Taylor is also asking for an ordinance change linking the cost-of-living raises -- which are linked the entire pay scale and not an individual employee -- to the Consumer Price Index. Taylor said that would still require City Council approval to be effective but adding a specific index standardizes the determination for such an increase. He had also come before the City Council in the past asking to update the pay scales to account for inflation.
 
He said the move to open scale is just another implementation of the consultant's report and is in line with what the majority of communities in Massachusetts are doing.
 
"I had a big issue with the fact that the city did hire a consultant, did pay $47,000 to have it completed, and then chose to piecemeal the study and pick and choose what they wanted to adopt," Taylor said. 
 
"If you are going to hire a consultant, you are hiring them as a certified expert to do a job.
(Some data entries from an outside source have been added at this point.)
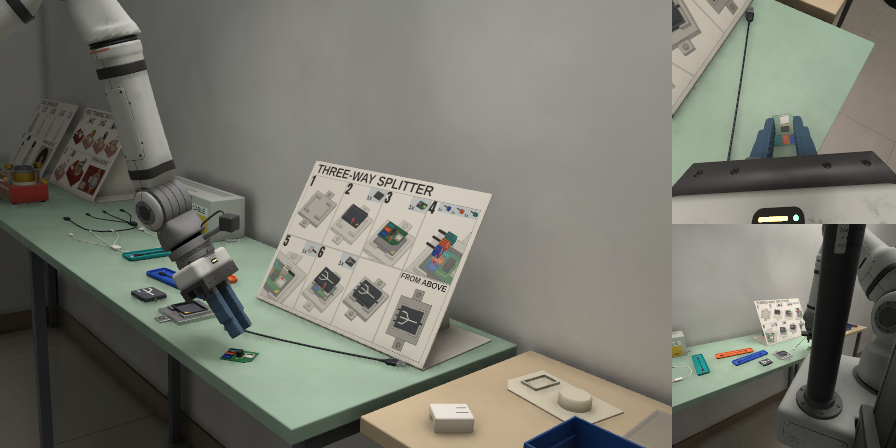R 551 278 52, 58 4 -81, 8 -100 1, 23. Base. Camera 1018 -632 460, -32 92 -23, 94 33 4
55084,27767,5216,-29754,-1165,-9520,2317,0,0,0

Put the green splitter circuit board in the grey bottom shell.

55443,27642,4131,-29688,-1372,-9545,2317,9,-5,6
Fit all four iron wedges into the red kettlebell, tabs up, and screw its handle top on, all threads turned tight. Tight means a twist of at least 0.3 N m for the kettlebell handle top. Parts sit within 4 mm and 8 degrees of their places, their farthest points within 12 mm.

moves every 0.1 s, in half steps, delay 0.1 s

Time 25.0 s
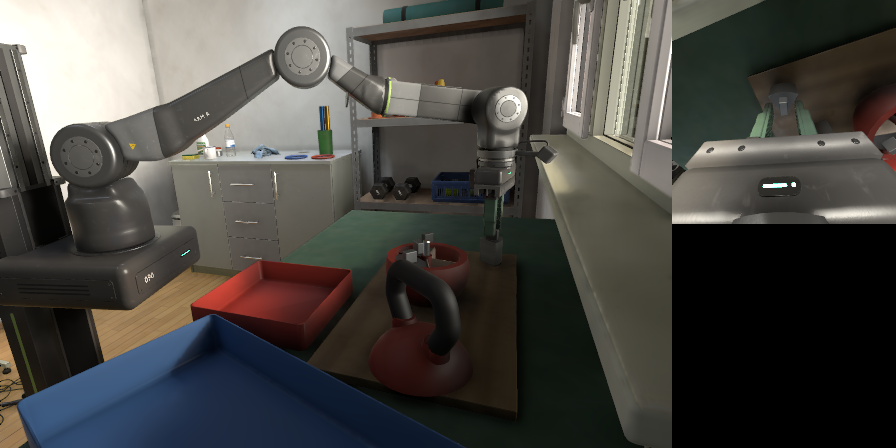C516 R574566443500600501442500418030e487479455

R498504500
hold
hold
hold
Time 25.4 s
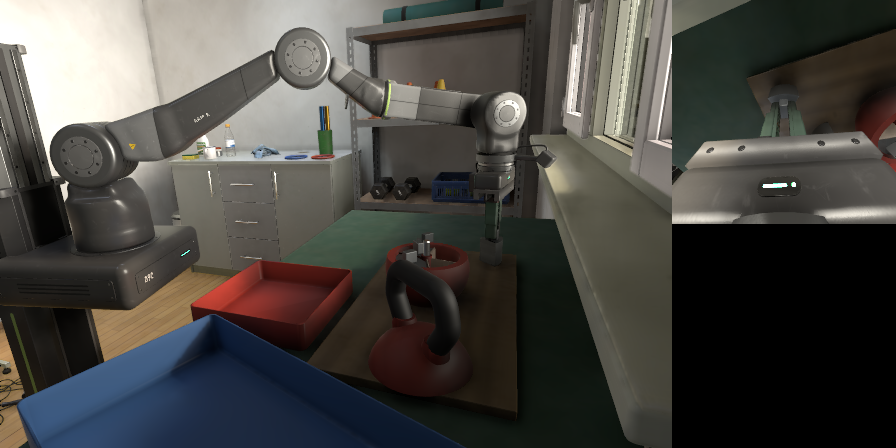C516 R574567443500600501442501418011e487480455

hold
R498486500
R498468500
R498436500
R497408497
So they did that and yet, I've been back here in front of you with various changes basically implementing the study as a whole."
 
Mazzeo disagreed, saying the city took the consultant's recommendations and adapted the plan for the city of Pittsfield. She said the city couldn't afford to commit to such things as the cost-of-living raises every year nor raises every year. 
 
"We worked hard at trying to take their recommendations and apply it to what Pittsfield could afford and what we could do. We want to value our employees, we wanted to try to pay them what they're worth -- if you still look at these pays they are not comparable to other areas in the commonwealth but we can only do so much," she said. 
 
Nonetheless, Mazzeo was outvoted. Taylor said he'd like to make the shift by July 1, the start of the fiscal year. He said performance reviews are currently being done and he'd like to use the system for pay increases this year, and therefore would need to have everything in place to use it for budgeting purposes.